From: The IESG <iesg-secretary@ietf.org>
To: IETF-Announce <ietf-announce@ietf.org>
Cc: RFC Editor <rfc-editor@rfc-editor.org>,
    kitten mailing list <kitten@ietf.org>,
    kitten chair <kitten-chairs@tools.ietf.org>
Subject: Document Action: 'Structure of the GSS Negotiation Loop' to Informational RFC (draft-ietf-kitten-gss-loop-05.txt)

The IESG has approved the following document:
- 'Structure of the GSS Negotiation Loop'
  (draft-ietf-kitten-gss-loop-05.txt) as Informational RFC

This document is the product of the Common Authentication Technology Next
Generation Working Group.

The IESG contact persons are Stephen Farrell and Kathleen Moriarty.

A URL of this Internet Draft is:
http://datatracker.ietf.org/doc/draft-ietf-kitten-gss-loop/


Ballot Text

Technical Summary

  This document provides guidance for implementing the GSS
  negotiation loop.  It describes expectations of application
  protocols that use GSSAPI, such as error reporting and separation
  of application data from security negotiation data; the expected
  inputs and outputs for GSS_Accept_sec_context() and 
  GSS_Init_sec_context(), including how various status codes should
  be handled; and what applications are expected to do once the loop
  completes.  This document also describes what applications should
  do with unexpected state conditions.

Working Group Summary

  This document went through two separate Working Group Last Calls
  with extensive discussion from a number of participants.

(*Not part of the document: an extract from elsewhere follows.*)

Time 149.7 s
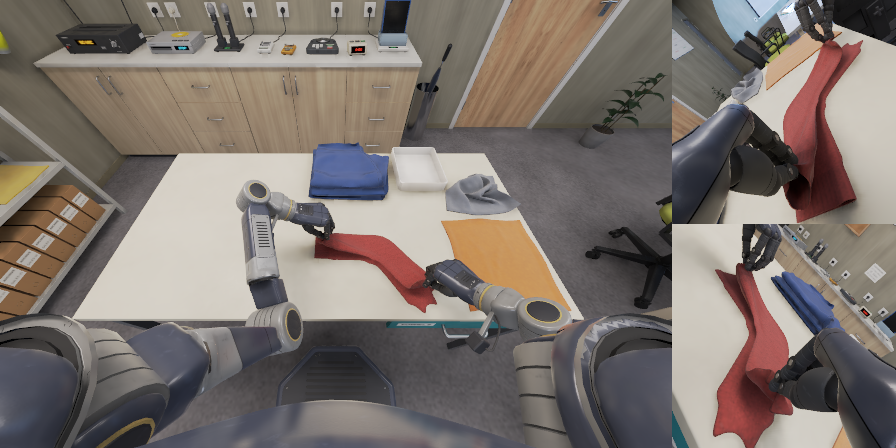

  One concern discussed is if this document should normatively update
  RFC 2743 or if it should "merely" provide application developers
  guidnace for how to work with GSSAPI as it exists today.
  The consensus ultimately was for this document to provide guidance
  for the current state of the art.

  Another major concern was the behavior when a context token is
  received after the security context is established.  The consensus
  was for implementers to always call GSS_Process_context_token(),
  then call GSS_Inquire_context() to determine the usability of the
  security context, and call GSS_Delete_sec_context() to clean up.
  This document acknowledges that the current state of GSSAPI
  implementations renders the security context unusable when such
  context tokens are processed.

  In the course of discussing and updating this document, erratum
  4151 was filed against RFC 2743 regarding the output of
  GSS_Process_context_token().  The erratum has not yet been
  formally discussed or verified in the Working Group.

Document Quality

  This is informational and seems good to the AD.

   I-D nits asked about the code fragment but the authors/chairs
   discussed that and prefer to note add begin/end as the code
   is one fragment in it's own sub-section with a comment to the
   same effect.

Personnel

   Matthew Miller (kitten WG co-chair) is the document shepherd and
   Stephen Farrell is the responsible Area Director.